秦阚把我从泳池里抱出来,立刻喊了随时待命的医疗队过来。
众人不解。
秦家大少爷,为何会对盛宴川的女伴如此紧张。
盛宴川也一脸狐疑。
这会儿,才后知后觉的走上前关心我。
「栗栗!你没事吧?」
周围又出现调侃声:
「就呛了一下水,能有什么事?」
「人家秦少爷眼疾手快,一秒不到就给捞上来了。」
「就是啊,哪有那么矫情?」
「......」
一秒不到?
可我明明感觉有几分钟那么漫长......
我捂住脑袋。
支离破碎的记忆碎片......
开始在脑中疯狂拼接。
「栗栗,我们去医院吧?」
盛宴川想来抱起我。
我却甩开他的手,一脚踹翻了蒋栗栗的轮椅。
「啊!......」
众人都还没反应过来,那朵娇弱的花儿已经落入池中。
她再被救上来时,脸上的妆全花了。
透粉的唇色露了出来。
哪里还像一个病人?
我笑:
「你这化妆品什么档次?不防水啊?」
「盛栗!你抽什么疯?!」
盛宴川横抱着蒋栗栗,对我再没了温柔。
他看不出蒋栗栗在装病,粉丝也看不出。
盛宴川就任由那些人对我破口大骂。

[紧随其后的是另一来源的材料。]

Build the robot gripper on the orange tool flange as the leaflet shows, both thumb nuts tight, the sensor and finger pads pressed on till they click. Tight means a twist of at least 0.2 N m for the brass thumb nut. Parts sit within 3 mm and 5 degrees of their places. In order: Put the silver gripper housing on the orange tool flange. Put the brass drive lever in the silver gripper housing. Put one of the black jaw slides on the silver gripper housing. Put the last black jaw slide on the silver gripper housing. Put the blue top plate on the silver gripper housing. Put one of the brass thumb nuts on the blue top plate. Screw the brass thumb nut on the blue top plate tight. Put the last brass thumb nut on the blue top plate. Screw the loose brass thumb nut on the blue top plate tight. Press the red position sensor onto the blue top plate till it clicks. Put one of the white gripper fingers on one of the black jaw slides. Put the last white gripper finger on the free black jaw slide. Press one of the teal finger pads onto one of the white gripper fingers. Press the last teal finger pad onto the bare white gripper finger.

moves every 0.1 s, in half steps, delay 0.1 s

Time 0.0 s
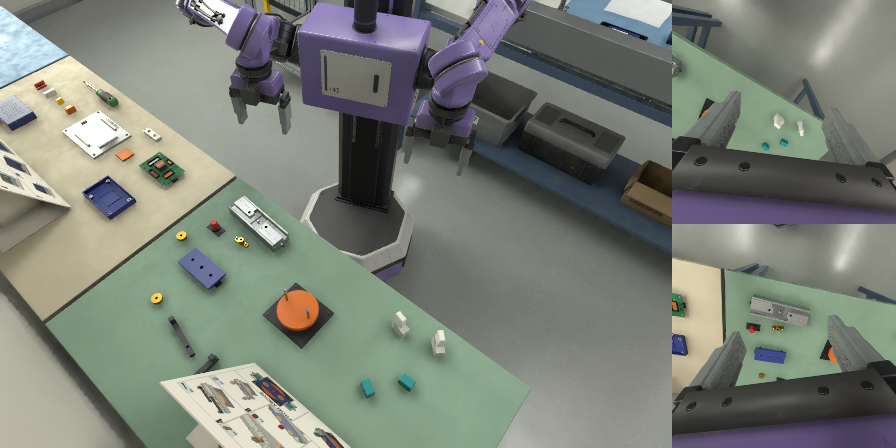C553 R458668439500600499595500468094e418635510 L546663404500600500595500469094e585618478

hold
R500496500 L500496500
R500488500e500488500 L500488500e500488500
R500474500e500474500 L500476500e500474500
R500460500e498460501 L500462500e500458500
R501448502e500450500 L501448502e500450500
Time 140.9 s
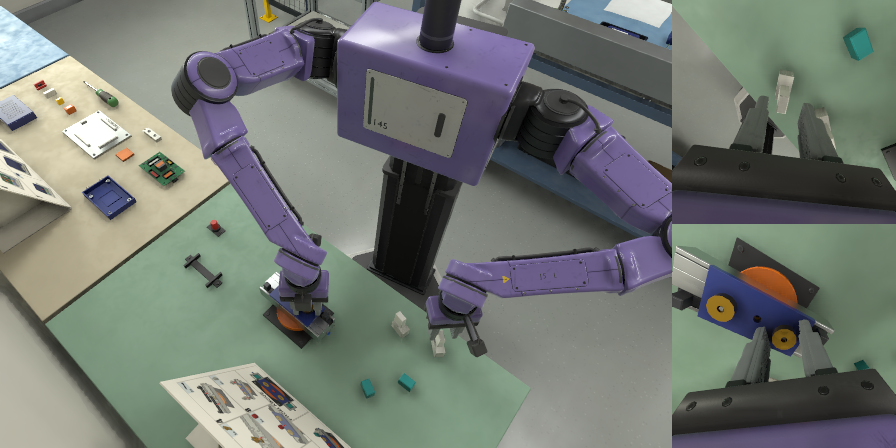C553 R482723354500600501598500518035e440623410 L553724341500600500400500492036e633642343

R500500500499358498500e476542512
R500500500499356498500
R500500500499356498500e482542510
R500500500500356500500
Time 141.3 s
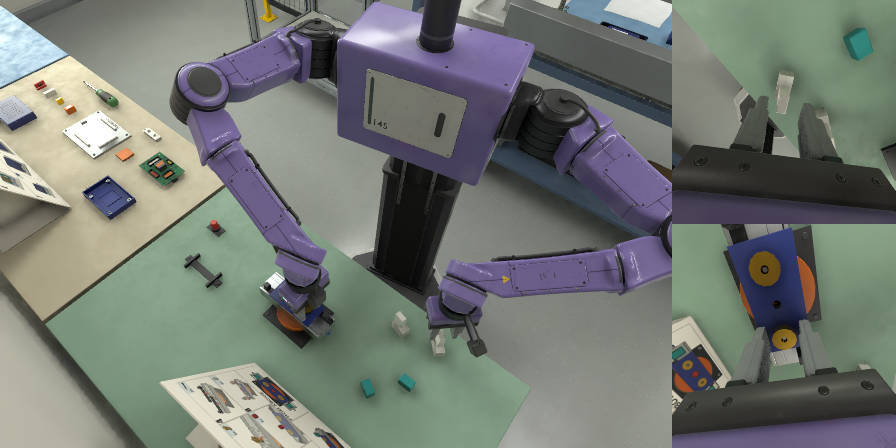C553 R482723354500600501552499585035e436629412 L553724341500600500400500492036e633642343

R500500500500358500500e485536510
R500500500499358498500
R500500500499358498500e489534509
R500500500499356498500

要不是秦阚和保安拦着,我怕是要被这些脑残粉撕碎了。
蒋栗栗则是在盛宴川的怀里,委屈巴巴的掉小珍珠:
「盛小姐,名字我可以让给你......盛夫人的位置我也可以让给你。我就快要死了......你真没必要这么着急的......」
好好好。
现在变成我为了上位不择手段了?
盛夫人?
谁稀罕!
我拧了一把裙角的水,甩甩手,将水溅在蒋栗栗的脸上。